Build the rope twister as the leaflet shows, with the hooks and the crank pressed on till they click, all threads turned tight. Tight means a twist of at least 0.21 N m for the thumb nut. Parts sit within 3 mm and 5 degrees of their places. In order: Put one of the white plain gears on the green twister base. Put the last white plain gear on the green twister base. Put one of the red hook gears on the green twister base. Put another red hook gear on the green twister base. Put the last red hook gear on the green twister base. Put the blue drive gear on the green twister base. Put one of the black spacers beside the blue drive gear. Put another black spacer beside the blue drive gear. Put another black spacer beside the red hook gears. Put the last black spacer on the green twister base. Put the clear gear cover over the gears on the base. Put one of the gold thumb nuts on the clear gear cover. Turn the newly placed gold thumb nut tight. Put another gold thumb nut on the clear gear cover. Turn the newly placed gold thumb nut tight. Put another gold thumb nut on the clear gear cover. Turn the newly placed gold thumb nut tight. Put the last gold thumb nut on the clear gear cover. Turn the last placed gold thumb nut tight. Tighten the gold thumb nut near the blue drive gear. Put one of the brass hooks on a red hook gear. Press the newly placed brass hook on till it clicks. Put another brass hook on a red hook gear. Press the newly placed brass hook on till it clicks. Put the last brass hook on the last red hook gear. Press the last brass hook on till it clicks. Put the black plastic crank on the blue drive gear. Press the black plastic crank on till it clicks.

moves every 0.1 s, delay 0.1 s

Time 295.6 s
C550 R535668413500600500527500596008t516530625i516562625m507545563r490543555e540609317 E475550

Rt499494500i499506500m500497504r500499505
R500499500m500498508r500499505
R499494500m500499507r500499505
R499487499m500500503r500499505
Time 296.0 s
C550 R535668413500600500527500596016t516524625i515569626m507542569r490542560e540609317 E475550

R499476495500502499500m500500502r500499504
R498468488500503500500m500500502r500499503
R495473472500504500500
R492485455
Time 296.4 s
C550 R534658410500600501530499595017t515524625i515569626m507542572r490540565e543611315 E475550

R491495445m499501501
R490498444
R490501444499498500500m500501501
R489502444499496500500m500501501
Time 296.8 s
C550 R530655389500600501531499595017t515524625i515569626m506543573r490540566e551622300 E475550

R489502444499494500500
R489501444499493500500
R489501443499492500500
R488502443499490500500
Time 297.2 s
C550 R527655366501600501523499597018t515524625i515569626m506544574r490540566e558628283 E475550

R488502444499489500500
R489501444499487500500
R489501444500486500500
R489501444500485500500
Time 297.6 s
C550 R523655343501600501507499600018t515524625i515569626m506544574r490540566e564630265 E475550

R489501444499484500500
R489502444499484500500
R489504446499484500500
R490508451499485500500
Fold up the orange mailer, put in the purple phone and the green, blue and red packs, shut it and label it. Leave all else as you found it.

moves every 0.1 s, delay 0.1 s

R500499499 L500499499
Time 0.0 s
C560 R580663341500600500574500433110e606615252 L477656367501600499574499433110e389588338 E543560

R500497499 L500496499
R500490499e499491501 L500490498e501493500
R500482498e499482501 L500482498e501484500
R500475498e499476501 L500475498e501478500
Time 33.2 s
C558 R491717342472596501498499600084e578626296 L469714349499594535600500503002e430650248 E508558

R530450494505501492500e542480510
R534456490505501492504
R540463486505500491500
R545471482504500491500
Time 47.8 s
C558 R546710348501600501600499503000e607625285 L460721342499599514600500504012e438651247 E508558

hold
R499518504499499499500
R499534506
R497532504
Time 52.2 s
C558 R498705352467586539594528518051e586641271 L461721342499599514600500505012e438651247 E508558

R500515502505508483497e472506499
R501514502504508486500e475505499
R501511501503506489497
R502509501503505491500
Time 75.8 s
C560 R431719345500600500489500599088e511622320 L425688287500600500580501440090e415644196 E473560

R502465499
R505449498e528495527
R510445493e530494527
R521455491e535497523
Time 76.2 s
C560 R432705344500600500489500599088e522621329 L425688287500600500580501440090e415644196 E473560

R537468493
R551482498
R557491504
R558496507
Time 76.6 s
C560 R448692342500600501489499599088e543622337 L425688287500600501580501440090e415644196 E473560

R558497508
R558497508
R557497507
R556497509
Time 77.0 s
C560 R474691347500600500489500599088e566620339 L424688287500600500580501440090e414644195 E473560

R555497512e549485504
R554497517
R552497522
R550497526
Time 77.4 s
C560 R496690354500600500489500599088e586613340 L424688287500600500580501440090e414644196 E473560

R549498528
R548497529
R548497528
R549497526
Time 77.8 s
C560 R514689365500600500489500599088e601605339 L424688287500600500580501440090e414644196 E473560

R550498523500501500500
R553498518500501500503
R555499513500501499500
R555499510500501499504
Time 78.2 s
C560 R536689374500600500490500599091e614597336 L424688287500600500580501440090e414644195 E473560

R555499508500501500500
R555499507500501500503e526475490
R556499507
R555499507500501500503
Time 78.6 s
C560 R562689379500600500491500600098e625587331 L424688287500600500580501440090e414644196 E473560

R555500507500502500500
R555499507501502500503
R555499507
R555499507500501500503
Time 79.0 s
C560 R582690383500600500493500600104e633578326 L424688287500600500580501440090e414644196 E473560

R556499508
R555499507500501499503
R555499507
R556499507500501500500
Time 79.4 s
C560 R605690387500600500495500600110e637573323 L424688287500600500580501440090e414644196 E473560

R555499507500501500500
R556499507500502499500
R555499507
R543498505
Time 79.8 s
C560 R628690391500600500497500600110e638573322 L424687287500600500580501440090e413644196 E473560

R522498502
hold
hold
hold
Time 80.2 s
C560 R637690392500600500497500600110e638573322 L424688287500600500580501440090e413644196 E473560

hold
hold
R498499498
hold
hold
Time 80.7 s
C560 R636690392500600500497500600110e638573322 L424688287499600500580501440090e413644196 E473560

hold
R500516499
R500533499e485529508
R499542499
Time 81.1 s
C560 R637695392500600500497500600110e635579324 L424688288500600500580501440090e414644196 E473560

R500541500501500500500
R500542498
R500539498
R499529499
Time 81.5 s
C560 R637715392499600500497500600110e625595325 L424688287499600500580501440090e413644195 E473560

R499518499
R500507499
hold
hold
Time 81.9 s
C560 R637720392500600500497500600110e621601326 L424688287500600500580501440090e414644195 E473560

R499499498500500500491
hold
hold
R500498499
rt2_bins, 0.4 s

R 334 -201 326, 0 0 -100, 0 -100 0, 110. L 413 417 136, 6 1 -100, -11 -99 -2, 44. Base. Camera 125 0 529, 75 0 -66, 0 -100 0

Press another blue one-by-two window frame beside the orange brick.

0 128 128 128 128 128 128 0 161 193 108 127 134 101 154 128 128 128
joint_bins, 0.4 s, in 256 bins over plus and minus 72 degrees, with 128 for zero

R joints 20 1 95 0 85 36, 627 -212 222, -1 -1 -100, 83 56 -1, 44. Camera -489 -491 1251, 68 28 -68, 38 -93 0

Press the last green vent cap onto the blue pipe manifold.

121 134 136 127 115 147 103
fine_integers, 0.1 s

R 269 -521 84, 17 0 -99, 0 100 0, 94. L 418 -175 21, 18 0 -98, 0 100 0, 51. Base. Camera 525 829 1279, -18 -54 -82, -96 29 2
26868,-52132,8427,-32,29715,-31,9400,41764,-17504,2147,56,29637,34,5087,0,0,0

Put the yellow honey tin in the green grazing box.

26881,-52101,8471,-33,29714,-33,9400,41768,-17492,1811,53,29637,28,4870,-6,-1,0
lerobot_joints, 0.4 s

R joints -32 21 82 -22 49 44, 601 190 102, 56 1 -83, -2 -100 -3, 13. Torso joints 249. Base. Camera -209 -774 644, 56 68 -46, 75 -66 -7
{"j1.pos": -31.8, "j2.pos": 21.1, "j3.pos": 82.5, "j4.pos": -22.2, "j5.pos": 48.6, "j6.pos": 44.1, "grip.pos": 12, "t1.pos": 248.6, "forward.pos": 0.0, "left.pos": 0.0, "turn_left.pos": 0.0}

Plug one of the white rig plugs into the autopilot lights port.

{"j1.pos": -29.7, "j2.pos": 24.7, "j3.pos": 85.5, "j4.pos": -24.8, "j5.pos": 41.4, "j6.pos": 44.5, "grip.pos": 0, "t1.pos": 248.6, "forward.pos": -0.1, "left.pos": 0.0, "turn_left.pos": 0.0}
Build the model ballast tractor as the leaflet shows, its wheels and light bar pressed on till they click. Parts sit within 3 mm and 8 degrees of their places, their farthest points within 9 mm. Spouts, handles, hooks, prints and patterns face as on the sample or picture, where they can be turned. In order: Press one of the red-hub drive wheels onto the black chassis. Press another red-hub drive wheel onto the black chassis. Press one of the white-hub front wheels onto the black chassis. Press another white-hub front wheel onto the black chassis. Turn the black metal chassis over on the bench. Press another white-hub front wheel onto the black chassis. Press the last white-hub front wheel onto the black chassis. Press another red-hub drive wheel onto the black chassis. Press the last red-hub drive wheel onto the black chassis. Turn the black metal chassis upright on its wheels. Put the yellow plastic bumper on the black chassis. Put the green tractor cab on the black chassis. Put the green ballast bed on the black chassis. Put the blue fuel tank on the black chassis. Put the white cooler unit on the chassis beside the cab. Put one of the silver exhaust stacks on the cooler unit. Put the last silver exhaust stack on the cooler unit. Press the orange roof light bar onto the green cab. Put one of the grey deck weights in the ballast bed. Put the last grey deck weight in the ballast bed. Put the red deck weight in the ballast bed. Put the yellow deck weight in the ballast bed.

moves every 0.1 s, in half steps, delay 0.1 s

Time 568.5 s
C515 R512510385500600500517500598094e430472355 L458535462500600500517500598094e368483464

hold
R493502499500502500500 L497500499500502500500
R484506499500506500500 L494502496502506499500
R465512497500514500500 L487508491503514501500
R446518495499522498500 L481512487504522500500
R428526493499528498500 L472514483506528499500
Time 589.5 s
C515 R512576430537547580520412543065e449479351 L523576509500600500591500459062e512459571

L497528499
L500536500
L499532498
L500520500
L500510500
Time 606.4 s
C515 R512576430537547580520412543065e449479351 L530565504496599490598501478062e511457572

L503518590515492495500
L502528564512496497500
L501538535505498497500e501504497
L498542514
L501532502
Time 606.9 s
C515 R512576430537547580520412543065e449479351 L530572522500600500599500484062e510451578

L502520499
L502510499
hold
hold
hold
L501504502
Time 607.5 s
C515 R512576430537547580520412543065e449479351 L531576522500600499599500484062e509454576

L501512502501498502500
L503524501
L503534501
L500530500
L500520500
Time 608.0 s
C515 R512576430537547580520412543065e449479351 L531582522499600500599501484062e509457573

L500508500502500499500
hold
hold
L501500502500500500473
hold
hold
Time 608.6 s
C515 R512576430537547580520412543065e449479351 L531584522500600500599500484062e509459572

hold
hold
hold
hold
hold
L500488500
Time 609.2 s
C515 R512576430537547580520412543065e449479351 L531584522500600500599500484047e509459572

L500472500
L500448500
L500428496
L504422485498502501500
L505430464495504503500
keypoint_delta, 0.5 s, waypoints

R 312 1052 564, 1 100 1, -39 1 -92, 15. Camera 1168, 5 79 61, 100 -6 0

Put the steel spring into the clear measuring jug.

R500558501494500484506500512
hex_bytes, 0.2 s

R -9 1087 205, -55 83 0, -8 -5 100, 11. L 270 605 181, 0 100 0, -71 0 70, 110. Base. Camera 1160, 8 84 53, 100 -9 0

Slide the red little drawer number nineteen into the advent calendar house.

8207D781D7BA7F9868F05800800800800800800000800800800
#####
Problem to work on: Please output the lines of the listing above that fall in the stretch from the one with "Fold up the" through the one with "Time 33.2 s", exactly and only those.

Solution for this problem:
Fold up the orange mailer, put in the purple phone and the green, blue and red packs, shut it and label it. Leave all else as you found it.

moves every 0.1 s, delay 0.1 s

R500499499 L500499499
Time 0.0 s
C560 R580663341500600500574500433110e606615252 L477656367501600499574499433110e389588338 E543560

R500497499 L500496499
R500490499e499491501 L500490498e501493500
R500482498e499482501 L500482498e501484500
R500475498e499476501 L500475498e501478500
Time 33.2 s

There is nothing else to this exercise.